Jiu-jitsu exposes how badly most of us manage stress.
Reflections from my conversation with Dr. Diana Wang & Dr. Kris Martin of Open Mat Physio

Reflections from my conversation with Dr. Diana Wang & Dr. Kris Martin of Open Mat Physio.
The familiar pattern
There is a recognizable cycle in grappling: something starts hurting -- a shoulder, elbow, knee, or lower back. Practitioners train through it because it is not catastrophic. They ice it, stretch it, maybe foam roll it. It settles just enough to convince them it is handled. Then they train hard again, it flares, and the cycle repeats.

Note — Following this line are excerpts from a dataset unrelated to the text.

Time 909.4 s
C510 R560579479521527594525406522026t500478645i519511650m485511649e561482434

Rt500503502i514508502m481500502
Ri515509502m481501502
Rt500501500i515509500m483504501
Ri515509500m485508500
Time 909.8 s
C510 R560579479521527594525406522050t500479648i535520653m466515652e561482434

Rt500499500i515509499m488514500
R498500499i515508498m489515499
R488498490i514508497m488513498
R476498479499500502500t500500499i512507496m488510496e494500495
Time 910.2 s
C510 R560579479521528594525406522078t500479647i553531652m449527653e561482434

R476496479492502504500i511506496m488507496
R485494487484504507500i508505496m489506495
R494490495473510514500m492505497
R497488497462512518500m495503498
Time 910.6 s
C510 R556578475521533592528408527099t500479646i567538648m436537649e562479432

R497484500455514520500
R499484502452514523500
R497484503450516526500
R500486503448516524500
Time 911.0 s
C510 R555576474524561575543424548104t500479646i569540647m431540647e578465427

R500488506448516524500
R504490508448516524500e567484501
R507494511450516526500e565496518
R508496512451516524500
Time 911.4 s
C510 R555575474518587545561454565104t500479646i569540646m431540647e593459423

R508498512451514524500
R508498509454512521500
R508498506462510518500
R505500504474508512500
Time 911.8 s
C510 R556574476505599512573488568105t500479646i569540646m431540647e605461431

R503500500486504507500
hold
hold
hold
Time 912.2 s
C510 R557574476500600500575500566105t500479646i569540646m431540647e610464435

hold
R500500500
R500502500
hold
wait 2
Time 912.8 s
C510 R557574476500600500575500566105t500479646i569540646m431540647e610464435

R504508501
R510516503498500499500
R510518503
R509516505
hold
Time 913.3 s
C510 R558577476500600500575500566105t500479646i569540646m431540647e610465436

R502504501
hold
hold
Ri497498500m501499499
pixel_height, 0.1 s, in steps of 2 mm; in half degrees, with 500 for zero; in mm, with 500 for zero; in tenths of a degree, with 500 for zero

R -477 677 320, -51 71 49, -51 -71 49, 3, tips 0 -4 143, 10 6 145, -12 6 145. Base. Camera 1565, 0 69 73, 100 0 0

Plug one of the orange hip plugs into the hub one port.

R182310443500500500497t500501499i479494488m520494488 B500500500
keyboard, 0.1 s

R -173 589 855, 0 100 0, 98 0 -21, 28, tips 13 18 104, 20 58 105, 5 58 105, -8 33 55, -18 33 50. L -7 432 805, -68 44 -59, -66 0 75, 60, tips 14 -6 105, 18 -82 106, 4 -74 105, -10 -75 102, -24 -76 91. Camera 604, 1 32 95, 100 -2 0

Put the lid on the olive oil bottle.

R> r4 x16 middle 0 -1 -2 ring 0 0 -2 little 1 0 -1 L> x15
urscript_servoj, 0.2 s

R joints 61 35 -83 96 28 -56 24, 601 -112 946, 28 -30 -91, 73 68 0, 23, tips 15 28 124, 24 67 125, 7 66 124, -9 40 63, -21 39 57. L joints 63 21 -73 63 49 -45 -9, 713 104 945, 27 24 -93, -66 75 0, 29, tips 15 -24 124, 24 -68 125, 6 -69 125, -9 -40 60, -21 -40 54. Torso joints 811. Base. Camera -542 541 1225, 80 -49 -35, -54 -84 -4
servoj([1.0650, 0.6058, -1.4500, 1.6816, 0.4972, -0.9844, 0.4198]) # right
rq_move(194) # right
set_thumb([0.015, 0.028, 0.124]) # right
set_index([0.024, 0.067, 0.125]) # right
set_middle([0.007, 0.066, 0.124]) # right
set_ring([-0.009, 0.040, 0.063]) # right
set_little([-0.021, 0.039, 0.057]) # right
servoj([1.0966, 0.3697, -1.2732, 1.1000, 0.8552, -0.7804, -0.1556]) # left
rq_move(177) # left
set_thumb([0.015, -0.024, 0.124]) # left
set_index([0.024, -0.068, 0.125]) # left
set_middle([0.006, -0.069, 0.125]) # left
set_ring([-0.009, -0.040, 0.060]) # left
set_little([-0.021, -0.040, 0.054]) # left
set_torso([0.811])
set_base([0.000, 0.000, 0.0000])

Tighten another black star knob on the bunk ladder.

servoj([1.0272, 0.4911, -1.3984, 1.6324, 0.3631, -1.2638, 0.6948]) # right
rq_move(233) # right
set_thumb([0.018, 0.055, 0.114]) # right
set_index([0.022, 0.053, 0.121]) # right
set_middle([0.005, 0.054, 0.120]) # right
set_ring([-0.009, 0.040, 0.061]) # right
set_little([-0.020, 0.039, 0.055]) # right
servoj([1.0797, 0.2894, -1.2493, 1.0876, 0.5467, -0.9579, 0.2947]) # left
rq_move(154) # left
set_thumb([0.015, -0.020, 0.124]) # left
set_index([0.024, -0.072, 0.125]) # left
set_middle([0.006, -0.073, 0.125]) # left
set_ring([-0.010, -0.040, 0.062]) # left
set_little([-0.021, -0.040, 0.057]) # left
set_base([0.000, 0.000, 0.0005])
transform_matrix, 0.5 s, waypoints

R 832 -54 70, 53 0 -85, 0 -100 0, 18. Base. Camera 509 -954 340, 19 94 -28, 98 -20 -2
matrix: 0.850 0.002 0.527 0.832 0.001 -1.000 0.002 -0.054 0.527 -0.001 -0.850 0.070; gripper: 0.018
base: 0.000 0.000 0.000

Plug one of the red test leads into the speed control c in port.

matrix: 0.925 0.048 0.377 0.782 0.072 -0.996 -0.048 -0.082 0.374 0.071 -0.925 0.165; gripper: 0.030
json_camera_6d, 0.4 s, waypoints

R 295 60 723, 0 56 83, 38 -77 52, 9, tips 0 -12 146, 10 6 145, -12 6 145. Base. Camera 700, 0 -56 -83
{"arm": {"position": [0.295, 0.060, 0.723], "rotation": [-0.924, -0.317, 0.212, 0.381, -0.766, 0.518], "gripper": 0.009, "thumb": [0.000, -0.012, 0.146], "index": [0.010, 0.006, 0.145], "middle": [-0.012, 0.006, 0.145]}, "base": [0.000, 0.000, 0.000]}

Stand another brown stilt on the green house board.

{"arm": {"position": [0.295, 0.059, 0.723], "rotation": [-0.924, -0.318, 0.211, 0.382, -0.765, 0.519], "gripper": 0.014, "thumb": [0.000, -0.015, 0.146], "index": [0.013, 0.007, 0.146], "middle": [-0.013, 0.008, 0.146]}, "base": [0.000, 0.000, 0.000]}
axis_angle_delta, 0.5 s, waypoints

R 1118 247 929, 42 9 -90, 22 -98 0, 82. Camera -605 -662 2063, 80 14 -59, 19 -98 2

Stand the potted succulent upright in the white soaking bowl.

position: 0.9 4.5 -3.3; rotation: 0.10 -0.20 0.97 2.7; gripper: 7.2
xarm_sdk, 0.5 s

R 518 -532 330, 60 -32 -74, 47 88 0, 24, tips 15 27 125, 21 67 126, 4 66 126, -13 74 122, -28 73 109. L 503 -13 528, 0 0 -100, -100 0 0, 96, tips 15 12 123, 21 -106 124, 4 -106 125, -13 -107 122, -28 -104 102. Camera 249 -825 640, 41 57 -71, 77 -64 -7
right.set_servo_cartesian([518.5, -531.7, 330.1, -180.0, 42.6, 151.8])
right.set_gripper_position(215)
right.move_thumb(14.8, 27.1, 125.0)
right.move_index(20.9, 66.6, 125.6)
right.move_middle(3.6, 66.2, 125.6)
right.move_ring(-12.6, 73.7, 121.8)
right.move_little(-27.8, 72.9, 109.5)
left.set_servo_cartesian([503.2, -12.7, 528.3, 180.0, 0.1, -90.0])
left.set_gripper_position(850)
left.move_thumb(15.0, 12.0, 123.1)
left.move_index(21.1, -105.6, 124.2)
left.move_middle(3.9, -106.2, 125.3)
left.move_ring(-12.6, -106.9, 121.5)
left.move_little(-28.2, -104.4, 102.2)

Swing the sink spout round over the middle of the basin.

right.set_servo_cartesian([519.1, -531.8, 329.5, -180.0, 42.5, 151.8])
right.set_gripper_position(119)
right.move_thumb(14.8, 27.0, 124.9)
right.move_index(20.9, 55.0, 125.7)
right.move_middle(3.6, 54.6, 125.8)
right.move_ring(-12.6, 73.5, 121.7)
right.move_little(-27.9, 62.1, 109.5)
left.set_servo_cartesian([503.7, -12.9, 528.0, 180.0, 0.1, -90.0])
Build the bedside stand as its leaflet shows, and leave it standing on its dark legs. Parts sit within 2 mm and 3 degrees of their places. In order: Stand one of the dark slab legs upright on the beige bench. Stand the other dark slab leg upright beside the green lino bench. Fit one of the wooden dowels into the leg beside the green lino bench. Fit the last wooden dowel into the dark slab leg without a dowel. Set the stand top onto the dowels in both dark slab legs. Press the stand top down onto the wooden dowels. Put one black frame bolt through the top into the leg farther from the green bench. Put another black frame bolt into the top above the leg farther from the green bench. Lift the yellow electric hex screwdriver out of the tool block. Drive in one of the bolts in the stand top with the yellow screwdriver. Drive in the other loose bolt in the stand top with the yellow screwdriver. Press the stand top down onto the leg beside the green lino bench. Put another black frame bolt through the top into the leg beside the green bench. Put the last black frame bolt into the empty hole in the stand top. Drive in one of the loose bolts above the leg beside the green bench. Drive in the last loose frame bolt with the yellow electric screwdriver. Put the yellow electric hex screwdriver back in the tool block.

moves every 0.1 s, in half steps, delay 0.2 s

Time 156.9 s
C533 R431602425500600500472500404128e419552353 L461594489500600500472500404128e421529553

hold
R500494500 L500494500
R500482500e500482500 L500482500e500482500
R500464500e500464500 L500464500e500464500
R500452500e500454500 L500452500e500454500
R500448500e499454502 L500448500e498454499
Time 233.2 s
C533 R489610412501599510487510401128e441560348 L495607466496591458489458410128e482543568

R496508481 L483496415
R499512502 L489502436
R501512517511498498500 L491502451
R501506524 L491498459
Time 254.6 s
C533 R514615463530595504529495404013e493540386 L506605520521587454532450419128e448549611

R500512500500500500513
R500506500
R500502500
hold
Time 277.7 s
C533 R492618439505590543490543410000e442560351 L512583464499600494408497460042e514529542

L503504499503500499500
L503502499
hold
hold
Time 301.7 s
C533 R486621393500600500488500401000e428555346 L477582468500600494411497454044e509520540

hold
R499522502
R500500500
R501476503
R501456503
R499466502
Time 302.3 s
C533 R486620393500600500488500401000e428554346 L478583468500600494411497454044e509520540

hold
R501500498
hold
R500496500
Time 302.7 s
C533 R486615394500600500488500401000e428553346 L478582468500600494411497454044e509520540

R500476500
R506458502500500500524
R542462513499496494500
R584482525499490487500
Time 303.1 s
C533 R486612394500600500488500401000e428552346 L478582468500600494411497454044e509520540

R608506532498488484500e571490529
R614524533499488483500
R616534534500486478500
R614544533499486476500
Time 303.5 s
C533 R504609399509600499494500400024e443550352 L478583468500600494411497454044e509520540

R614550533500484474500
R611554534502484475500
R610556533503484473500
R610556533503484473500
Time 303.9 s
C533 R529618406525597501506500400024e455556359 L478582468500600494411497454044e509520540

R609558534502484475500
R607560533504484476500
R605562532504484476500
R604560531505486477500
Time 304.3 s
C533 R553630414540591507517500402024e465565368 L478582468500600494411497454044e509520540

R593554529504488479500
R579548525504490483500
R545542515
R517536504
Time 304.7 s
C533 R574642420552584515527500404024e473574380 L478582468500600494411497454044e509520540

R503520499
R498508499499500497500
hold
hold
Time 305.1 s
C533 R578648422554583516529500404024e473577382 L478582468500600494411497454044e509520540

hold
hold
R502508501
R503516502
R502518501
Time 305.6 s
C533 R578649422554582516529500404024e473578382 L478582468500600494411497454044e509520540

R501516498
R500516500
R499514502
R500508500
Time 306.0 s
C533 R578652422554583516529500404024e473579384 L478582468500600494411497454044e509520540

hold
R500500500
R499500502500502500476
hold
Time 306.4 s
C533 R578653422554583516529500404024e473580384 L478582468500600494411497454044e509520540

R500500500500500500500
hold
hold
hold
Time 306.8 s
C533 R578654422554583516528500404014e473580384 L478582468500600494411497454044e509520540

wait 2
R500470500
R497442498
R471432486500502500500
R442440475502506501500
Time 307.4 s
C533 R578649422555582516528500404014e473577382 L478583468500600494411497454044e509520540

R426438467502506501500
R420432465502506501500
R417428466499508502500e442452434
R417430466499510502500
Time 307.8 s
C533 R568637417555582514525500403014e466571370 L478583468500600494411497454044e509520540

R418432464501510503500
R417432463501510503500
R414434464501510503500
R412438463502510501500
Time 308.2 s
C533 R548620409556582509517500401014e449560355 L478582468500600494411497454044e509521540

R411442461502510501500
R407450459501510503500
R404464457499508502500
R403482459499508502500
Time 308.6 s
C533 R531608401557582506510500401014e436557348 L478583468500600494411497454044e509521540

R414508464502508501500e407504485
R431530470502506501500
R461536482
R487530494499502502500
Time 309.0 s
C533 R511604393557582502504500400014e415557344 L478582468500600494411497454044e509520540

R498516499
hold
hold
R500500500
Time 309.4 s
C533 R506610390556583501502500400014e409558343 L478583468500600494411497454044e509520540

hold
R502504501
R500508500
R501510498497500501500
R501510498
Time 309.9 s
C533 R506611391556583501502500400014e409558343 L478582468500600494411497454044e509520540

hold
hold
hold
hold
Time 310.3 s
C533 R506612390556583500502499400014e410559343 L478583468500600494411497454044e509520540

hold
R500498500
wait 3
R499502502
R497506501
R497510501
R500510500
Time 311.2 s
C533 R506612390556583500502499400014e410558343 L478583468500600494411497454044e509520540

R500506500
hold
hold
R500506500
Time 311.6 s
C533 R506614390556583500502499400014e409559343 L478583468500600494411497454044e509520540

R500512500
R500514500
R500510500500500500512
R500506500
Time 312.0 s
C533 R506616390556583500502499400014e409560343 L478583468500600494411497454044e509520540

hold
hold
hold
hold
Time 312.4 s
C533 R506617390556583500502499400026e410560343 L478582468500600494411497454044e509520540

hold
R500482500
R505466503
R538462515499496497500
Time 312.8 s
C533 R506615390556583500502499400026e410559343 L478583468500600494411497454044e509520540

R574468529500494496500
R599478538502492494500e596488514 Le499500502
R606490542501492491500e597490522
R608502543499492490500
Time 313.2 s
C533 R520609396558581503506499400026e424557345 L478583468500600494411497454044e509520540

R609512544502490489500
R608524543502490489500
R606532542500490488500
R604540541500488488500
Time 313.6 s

Diana and Kris from Open Mat Physio illuminate this pattern not as a mystery, but as predictable and avoidable. They consistently point to a simpler explanation: many grapplers are not dealing with hidden, complex problems. Instead, they are overloaded, under-recovered, and seeking solutions in the wrong direction.
The culture of toughness
The jiu-jitsu culture rewards tolerance for discomfort. Practitioners take pride in being tough, showing up or competing despite injury. They train to avoid losing momentum, rounds, status, or the feeling of progress.
But toughness and judgment are not the same quality. The person who always pushes through is not necessarily the most disciplined -- sometimes they are simply the least honest about what their body can currently handle.
Physical therapy on a spectrum
One clear concept from their conversation: physical therapy belongs on a spectrum between pain management and sports performance, not confined to a narrow medical box. This reframing is useful for grapplers pursuing a sport that puts their joints, posture, nervous system, and recovery habits under pressure.
Treatment often gets imagined as passive and temporary -- you get hurt, gain some relief, regain range of motion, return to normal. But if your normal created the problem, you have only interrupted it, not solved it.
The overload problem
Dr. Diana Wang describes a scenario: a client with significant shoulder pain (7/10 regularly) still training six days a week who could not clearly distinguish between controlled drilling and chaotic, ego-driven rounds. That profile is not rare. In grappling, people often count attendance without counting cost. Two sessions get called training, but one might be intentional while the other is chaos. Treating these as equivalent is a fast path to chronic irritation and stalled progress.
Beyond passive tools
Diana and Kris remain skeptical of easy fixes. Massage, foam rolling, red light therapy, ice baths, and CBD have a place, but they are not central when someone consistently overloads themselves. The point is direct: passive tools cannot erase the consequences of a body that is always overworked.
Sleep matters enormously. Rather than simply telling people to sleep more, their approach is adjustment -- meeting people where they are, making changes small enough to stick, and moving gradually.
Physical durability requires real work
Durability is physical. If the posterior chain is weak, if someone is chronically folded forward, if the body struggles absorbing force outside preferred positions, it will eventually show. Their prescription is not glamorous: two short resistance sessions per week. Yet this does more for long-term resilience than endless searching for recovery gadgets.
Understanding as empathy
Many injured practitioners feel but rarely articulate well the pain of being misunderstood by providers unfamiliar with the sport. This is not merely about clinical knowledge -- it is about language and empathy. A generalist clinician may understand pain abstractly while missing what loss means to a committed grappler for whom not training disrupts routine, identity, stress management, social life, and personal pursuit.
Total system load
Jiu-jitsu problems can sometimes be overarching stress problems masquerading as sports injuries. Hard training is stress. Work is stress. Poor sleep is stress. Pain is stress. Anxiety around returning to full rounds is stress. When this accumulates without recovery space, the issue is not just tissue health -- it is total system load.
Open Mat Physio's philosophy is not to fix people, but to guide them through injury and provide tools for self-management.
The practical path forward
When practitioners honestly assess their training intensity, evaluate their rest quality, add basic strength work, warm up with intention, and stop treating returns from pain as green lights to sprint back to full intensity, they can find longevity and proactively mitigate injury risk while speeding recovery.